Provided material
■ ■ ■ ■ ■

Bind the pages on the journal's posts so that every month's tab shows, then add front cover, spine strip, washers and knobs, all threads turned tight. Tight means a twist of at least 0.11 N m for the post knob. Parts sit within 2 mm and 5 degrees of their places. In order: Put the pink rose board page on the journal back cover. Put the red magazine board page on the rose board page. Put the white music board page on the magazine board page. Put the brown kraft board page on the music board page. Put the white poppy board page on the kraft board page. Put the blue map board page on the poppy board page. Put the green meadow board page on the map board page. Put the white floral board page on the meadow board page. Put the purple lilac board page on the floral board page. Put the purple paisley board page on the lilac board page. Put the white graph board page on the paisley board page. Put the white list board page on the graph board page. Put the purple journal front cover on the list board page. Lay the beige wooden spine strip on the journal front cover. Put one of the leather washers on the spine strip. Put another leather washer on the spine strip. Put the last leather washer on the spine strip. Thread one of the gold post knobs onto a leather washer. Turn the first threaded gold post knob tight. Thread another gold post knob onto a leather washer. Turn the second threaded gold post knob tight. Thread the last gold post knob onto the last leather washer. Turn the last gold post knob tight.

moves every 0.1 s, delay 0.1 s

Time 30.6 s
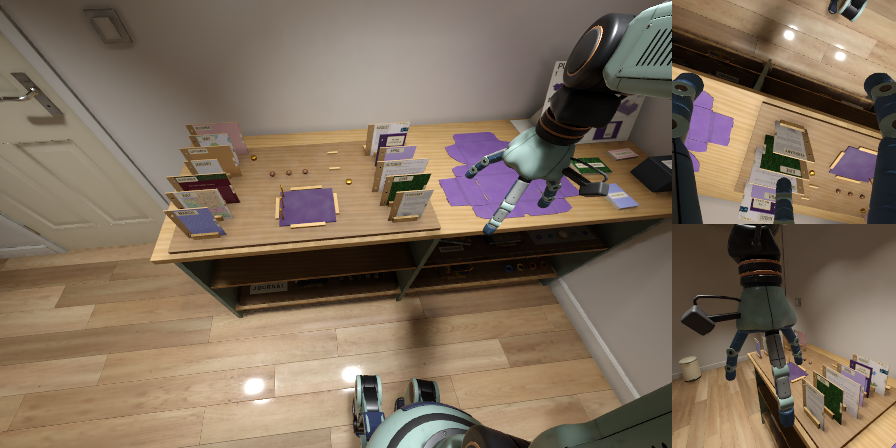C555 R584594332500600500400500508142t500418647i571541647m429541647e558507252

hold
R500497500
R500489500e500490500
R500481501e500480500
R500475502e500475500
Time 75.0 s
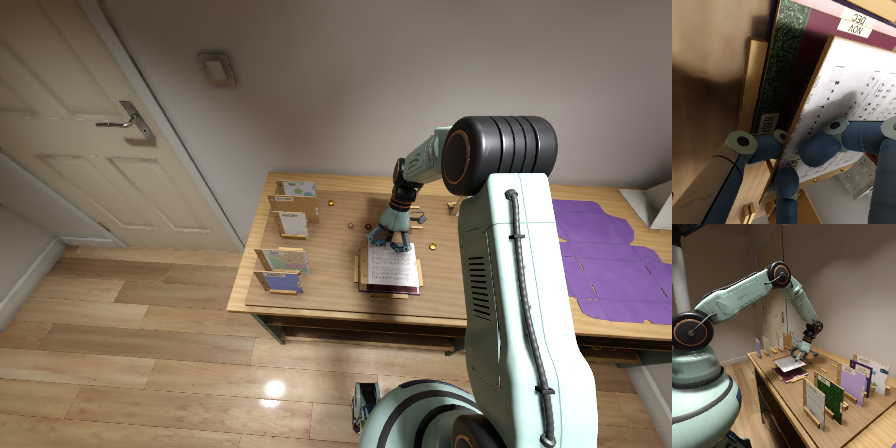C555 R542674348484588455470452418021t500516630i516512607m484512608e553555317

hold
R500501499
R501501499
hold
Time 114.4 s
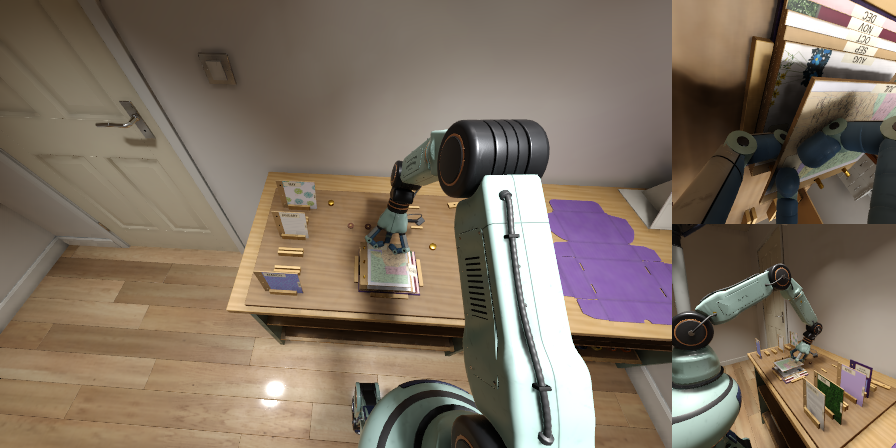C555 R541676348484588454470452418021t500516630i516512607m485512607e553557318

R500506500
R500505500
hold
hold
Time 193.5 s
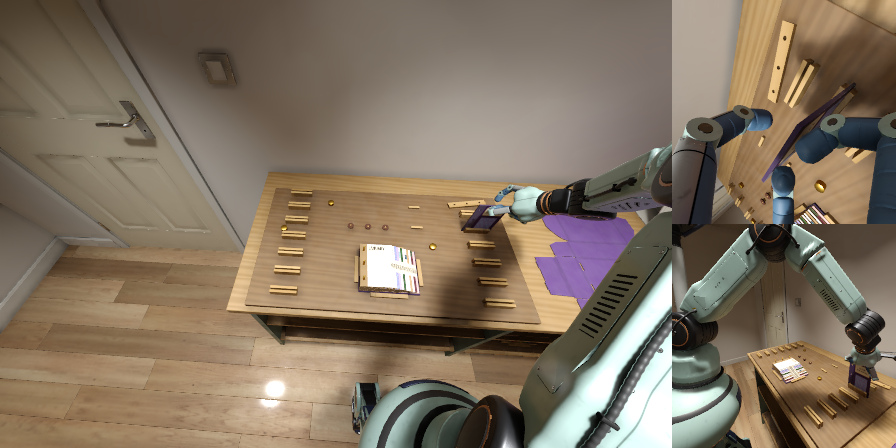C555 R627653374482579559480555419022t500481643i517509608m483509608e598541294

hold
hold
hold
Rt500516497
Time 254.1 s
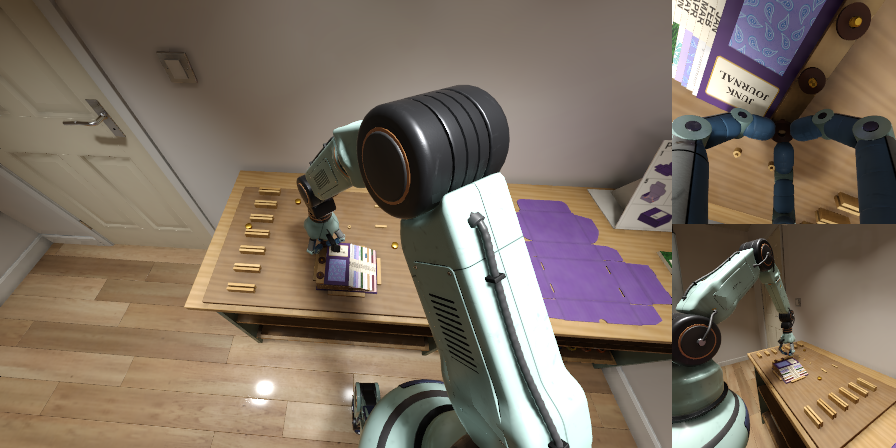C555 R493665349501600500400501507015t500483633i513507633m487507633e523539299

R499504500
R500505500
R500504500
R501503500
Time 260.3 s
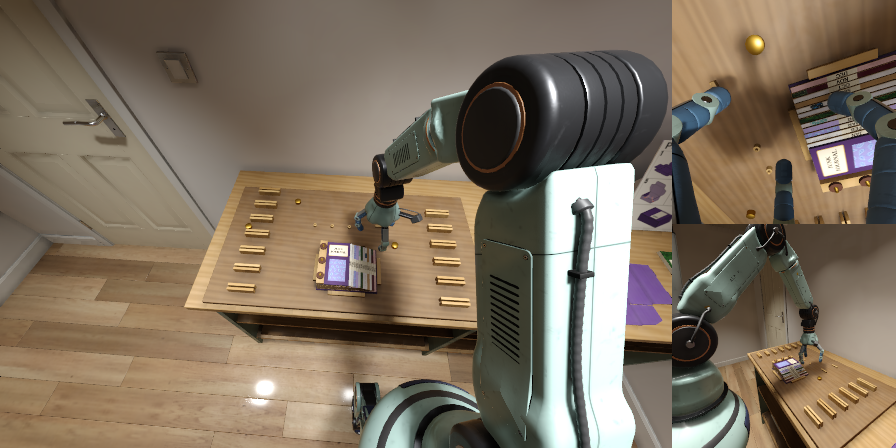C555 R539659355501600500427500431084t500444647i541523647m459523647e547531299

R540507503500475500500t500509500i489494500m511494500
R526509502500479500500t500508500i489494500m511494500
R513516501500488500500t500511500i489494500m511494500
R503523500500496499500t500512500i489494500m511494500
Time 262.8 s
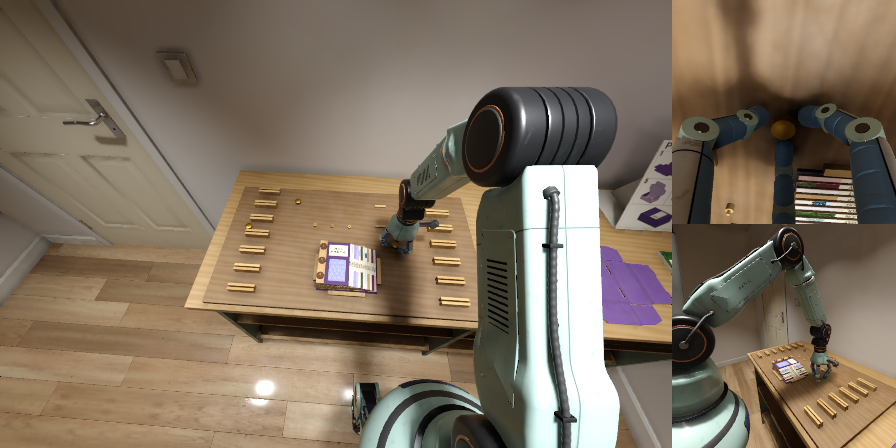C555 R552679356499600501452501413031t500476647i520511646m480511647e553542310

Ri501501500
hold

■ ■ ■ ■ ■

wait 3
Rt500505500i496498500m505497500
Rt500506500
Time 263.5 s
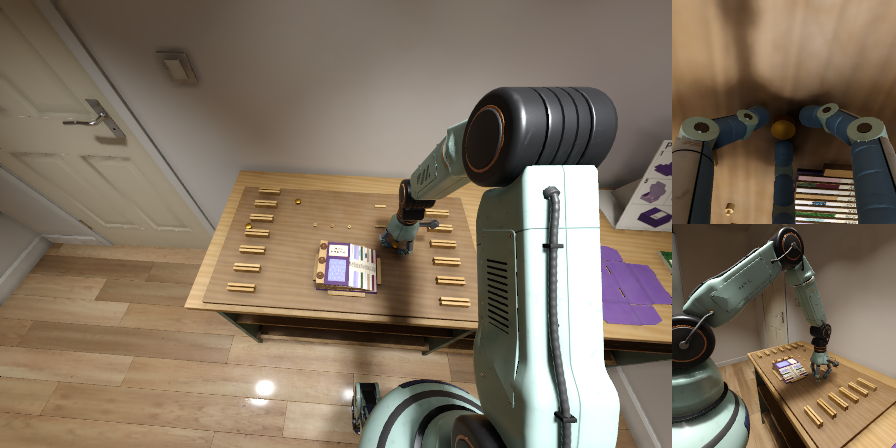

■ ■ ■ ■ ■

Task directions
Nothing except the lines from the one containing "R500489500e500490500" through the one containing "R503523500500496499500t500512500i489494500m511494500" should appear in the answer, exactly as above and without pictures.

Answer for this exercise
R500489500e500490500
R500481501e500480500
R500475502e500475500
Time 75.0 s
C555 R542674348484588455470452418021t500516630i516512607m484512608e553555317

hold
R500501499
R501501499
hold
Time 114.4 s
C555 R541676348484588454470452418021t500516630i516512607m485512607e553557318

R500506500
R500505500
hold
hold
Time 193.5 s
C555 R627653374482579559480555419022t500481643i517509608m483509608e598541294

hold
hold
hold
Rt500516497
Time 254.1 s
C555 R493665349501600500400501507015t500483633i513507633m487507633e523539299

R499504500
R500505500
R500504500
R501503500
Time 260.3 s
C555 R539659355501600500427500431084t500444647i541523647m459523647e547531299

R540507503500475500500t500509500i489494500m511494500
R526509502500479500500t500508500i489494500m511494500
R513516501500488500500t500511500i489494500m511494500
R503523500500496499500t500512500i489494500m511494500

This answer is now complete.